To warm up, a refresher on Send and Sync auto-traits. These traits are a library feature that enable fearless concurrency — a statically checked guarantee that non-thread-safe data structures don’t escape from their original thread.

Why do we need two traits, rather than just a single ThreadSafe? Because there are two degrees of thread-unsafety.

Some types are fine to use from multiple threads, as long as only a single thread at a time uses a particular value. An example here would be a Cell<i32>. If two threads have a reference to a cell at the same time, a &Cell<i32>, we are in trouble — Cell’s loads and stores are not atomic and are UB by definition if used concurrently. However, if two different threads have exclusive access to a Cell, that’s fine — because the access is exclusive, it necessary means that it is not simultaneous. That is, it’s OK for thread A to send a Cell<i32> to a different thread B, as long as A itself loses access to the cell.

But there are also types which are unsafe to use from multiple threads even if only a single thread at a time has access to a value. An example here would be an Arc<Cell<i32>>. It’s not possible to safely send such an Arc to a different thread, because a .clone call can be used to get an independent copy of an Arc, effectively creating a share operation out of a send one.
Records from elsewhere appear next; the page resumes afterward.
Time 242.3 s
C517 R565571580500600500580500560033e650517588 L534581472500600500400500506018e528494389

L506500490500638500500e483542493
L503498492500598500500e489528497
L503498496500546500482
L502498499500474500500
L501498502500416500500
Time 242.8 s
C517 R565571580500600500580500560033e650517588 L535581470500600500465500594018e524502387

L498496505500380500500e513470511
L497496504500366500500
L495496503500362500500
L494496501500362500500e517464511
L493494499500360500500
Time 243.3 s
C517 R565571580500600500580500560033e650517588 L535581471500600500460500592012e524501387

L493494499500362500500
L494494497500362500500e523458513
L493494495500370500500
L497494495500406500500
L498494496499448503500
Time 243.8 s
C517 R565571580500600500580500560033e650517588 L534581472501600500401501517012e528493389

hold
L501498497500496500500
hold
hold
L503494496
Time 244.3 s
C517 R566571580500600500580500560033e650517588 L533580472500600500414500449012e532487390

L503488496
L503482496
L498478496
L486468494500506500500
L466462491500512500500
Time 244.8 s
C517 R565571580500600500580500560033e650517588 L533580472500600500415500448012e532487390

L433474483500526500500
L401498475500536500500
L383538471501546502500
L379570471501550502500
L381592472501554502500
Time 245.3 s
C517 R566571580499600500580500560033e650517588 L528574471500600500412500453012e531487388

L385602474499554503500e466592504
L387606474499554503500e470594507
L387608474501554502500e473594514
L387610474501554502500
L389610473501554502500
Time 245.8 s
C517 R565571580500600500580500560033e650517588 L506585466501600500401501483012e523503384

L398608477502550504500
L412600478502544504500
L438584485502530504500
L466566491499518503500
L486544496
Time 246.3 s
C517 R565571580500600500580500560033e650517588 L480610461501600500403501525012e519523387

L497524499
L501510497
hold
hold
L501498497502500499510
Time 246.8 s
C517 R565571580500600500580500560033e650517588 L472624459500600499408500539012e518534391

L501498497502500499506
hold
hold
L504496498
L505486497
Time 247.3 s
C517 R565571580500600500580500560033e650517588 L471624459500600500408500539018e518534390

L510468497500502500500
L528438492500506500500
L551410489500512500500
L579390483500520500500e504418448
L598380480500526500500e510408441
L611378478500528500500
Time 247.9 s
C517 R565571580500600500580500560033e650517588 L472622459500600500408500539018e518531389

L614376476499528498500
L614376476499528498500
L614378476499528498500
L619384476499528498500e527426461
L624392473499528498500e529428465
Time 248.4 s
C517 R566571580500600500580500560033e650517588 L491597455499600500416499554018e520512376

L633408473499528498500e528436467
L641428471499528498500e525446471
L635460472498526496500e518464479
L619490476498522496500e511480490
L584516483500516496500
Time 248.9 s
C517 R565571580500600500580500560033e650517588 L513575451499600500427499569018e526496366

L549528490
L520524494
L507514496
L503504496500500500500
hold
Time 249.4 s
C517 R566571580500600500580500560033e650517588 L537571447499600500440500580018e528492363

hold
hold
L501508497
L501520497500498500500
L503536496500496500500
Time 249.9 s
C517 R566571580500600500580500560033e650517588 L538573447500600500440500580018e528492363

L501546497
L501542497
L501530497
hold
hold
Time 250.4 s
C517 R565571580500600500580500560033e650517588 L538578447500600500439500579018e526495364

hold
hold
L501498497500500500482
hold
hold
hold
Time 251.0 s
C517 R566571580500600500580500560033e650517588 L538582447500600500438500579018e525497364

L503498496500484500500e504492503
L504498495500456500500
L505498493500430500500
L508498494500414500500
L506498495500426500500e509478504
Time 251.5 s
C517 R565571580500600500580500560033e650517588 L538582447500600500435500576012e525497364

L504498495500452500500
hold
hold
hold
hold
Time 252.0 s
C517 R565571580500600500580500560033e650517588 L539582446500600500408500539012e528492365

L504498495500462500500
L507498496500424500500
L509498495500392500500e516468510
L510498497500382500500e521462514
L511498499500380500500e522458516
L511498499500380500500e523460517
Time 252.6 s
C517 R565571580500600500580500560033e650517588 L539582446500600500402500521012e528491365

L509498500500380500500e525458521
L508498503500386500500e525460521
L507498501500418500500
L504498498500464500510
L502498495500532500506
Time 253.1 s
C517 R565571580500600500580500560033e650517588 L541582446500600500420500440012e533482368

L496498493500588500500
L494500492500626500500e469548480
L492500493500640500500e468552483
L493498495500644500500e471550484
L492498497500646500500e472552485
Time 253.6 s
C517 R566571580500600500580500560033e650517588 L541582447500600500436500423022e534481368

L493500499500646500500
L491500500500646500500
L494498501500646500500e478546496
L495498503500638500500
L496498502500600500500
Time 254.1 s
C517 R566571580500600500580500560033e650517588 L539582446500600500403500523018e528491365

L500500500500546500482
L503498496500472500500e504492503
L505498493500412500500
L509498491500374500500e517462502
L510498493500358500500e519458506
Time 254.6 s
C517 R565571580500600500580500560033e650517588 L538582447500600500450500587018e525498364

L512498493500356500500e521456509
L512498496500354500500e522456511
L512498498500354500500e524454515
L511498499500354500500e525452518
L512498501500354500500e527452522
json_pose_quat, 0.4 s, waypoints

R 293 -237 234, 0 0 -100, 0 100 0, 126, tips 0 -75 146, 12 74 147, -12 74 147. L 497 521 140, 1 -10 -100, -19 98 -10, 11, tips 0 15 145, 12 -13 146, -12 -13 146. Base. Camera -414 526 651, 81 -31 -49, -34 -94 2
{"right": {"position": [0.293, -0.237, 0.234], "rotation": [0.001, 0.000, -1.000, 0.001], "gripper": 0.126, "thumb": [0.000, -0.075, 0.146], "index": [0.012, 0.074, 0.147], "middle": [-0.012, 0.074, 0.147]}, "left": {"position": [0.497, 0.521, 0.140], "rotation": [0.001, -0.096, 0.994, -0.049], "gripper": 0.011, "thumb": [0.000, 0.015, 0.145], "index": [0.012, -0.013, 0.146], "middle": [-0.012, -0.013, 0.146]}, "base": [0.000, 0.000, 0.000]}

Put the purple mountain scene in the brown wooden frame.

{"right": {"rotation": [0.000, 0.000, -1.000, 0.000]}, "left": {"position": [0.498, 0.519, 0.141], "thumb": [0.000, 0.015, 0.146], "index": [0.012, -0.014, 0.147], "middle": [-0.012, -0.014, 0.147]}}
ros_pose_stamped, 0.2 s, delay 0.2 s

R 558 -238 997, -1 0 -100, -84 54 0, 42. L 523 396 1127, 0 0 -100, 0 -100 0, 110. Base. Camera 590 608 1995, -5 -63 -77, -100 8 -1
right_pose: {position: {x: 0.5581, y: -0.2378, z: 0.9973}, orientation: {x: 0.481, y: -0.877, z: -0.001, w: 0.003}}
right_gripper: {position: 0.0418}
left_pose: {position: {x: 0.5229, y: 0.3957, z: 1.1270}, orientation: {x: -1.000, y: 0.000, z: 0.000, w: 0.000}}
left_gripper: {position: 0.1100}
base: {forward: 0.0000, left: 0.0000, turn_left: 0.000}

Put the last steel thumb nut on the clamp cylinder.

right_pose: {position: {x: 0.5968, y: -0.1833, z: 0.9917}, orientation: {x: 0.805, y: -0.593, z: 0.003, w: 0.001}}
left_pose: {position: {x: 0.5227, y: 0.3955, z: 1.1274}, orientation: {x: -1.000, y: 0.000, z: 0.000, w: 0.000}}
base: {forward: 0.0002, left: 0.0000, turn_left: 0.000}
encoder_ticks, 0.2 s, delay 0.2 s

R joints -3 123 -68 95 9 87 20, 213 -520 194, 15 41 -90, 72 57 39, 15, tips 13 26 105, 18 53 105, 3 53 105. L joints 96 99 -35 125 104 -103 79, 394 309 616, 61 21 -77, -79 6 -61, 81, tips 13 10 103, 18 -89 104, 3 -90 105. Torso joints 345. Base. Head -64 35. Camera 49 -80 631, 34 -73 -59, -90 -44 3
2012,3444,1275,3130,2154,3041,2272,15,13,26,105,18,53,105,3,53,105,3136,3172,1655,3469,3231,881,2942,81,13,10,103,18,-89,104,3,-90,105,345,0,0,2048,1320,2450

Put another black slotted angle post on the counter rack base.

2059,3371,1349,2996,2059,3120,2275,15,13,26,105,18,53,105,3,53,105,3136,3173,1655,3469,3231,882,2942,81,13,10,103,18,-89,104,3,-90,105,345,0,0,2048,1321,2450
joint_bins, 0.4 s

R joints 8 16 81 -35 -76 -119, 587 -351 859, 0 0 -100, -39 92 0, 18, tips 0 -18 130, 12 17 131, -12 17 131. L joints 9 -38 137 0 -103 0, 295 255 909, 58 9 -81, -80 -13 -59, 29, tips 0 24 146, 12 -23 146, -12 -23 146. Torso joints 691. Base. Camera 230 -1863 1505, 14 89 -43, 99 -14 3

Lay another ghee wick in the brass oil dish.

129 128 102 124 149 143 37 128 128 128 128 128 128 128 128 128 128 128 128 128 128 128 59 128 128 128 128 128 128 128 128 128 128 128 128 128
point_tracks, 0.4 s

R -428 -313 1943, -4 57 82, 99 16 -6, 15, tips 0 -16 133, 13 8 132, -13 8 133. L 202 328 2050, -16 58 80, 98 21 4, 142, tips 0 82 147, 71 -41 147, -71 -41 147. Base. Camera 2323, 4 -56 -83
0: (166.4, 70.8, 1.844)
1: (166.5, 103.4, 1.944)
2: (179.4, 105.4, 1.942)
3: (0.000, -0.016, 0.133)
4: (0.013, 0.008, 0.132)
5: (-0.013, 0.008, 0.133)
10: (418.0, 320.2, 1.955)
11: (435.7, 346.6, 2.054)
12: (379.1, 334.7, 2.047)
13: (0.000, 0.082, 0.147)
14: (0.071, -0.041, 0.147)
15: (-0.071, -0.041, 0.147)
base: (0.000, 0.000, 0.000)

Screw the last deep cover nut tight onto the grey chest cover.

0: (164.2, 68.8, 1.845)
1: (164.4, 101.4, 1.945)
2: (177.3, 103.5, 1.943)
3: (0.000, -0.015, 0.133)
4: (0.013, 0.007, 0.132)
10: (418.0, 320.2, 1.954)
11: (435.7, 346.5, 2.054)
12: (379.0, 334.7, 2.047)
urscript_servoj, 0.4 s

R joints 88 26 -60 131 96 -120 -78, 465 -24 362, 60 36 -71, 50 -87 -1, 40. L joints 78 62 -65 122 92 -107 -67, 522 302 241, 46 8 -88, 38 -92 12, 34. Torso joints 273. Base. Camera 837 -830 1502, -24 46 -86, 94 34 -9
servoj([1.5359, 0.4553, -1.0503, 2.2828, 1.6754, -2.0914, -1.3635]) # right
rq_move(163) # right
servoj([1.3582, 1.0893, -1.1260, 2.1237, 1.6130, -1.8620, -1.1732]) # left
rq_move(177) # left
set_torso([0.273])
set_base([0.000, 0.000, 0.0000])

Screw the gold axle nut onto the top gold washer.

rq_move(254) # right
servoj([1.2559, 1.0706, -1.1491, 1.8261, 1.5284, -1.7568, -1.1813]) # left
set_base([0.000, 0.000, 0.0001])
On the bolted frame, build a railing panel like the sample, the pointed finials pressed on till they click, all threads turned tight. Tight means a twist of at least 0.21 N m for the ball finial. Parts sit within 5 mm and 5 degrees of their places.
But turns out both cases are covered by just a single trait, Send. The thing is, to share a Cell<i32> across two threads, it is necessary to send an &Cell<i32>. So we get the following table:

`Send`	`!Send`
`Cell<i32>`	`&Cell<i32>`
`i32`	`Arc<Cell<i32>>`
`&i32`	`&Arc<Cell<i32>>`

If T is Send, &T might or might not be Send. And that’s where the Sync traits comes from: &T: Send if and only if (iff) T: Sync. Which gives the following table:

	`Send`	`!Send`
`Sync`	`i32`
`!Sync`	`Cell<i32>`	`Arc<Cell<i32>>`

What about that last empty cell? Types which are Sync and !Send are indeed quite rare, and I don’t know examples which don’t boil down to “underlying API mandates that a type doesn’t leave a thread”. One example here would be MutexGuard from the standard library — pthreads require that only the thread that originally locked a mutex can unlock it. This isn’t a fundamental requirement for a mutex — a MutexGuard from parking lot can be Send.

Thread Safety And Async

As you see, the Send & Sync infrastructure is quite intricate. Is it worth it? Absolutely, as it leads to simpler code. In Rust, you can explicitly designate certain parts of a code base as non-thread-safe, and then avoid worrying about threads, because compiler will catch your hand if you accidentally violate this constraint.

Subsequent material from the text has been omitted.